Problems & solutions
Symptom: the first version of the routine builder used free-form text output, and parsing exercises back out of it was fragile — sometimes a list, sometimes prose, sometimes both. Diagnosis: free text is for humans to read, not for code to parse reliably. Fix: switch to schema-constrained output entirely; every response becomes trivially parseable, and the fragile-parsing class of bug disappeared.
Symptom: early proposals were technically fine programmes but felt generic — nothing referenced what I’d actually lifted. Diagnosis: the model wasn’t being given any real history to reason from. Fix: derive and always include the muscle-balance and recent-performance summaries — proposals immediately started referencing real numbers instead of guessing at them.
Symptom: the model occasionally invented a plausible-sounding exercise reference that didn’t exist in my library. Diagnosis: language models are probabilistic; an invented reference was always going to happen eventually. Fix: validate every reference against the real library client-side and silently discard anything that doesn’t resolve — a wrong proposal becomes a smaller proposal, never corrupted data.

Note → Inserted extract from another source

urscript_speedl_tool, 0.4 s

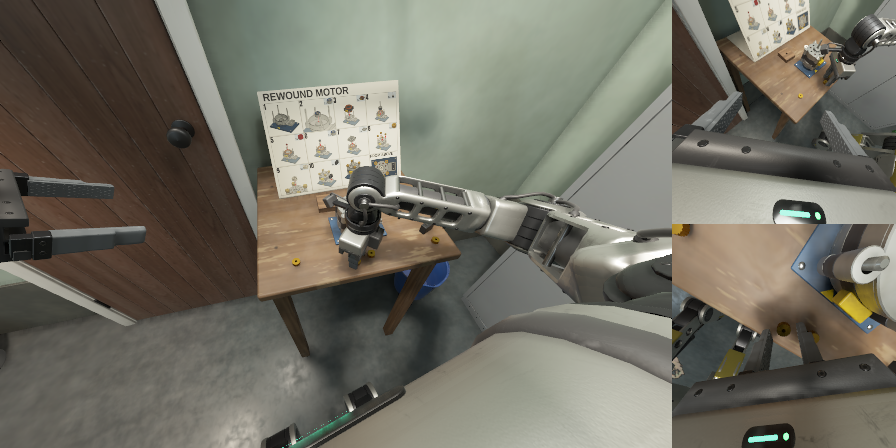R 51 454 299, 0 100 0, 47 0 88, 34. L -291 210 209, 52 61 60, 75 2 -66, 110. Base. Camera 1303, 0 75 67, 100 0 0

Symptom: sending the full exercise library with every message got expensive fast once conversations ran to several turns. Diagnosis: the library is large, but it’s also stable — it doesn’t change mid-conversation. Fix: mark that block for prompt caching, so repeat and refinement calls within the same session read it from cache instead of paying full price every time.
The stack
| Component | Why |
|---|---|
| React | A mobile-first frontend that works from a phone in a gym with patchy signal |
| Supabase | Auth, a Postgres database with row-level security, and the serverless functions that keep the AI key off the browser entirely |
| Claude API | Every AI feature — routine proposals, workout summaries, periodic reviews, and reading exercises out of photos |
Results
Writing a session used to mean checking a spreadsheet, remembering what I’d been neglecting, and spending fifteen or twenty minutes building something from a mental template. Now it’s a one-sentence description and a few seconds of waiting, and the result actually reflects what I’ve done rather than a generic plan. The post-workout summaries changed how I use my own history — I went from glancing at logged numbers as a confirmation to reading a specific note on whether to add weight, hold, or ease off next time. The photo-to-exercise feature quietly removed the single biggest piece of friction in maintaining the library: the old path was noting a machine, looking it up later, and typing it in; the new path is a photo and a confirmation tap.
What’s next
Nearer term, an offline-capable workout screen and a proper background notification for the rest timer would fix the two rough edges that show up most in an actual gym with patchy signal and a phone that’s locked in a pocket between sets. Further out, opening this to more than one person means rethinking the cost model properly — real billing, a quota that fails safely instead of open, and per-location equipment profiles so the same app works for a gym chain with different kit at every branch, not just my own gym.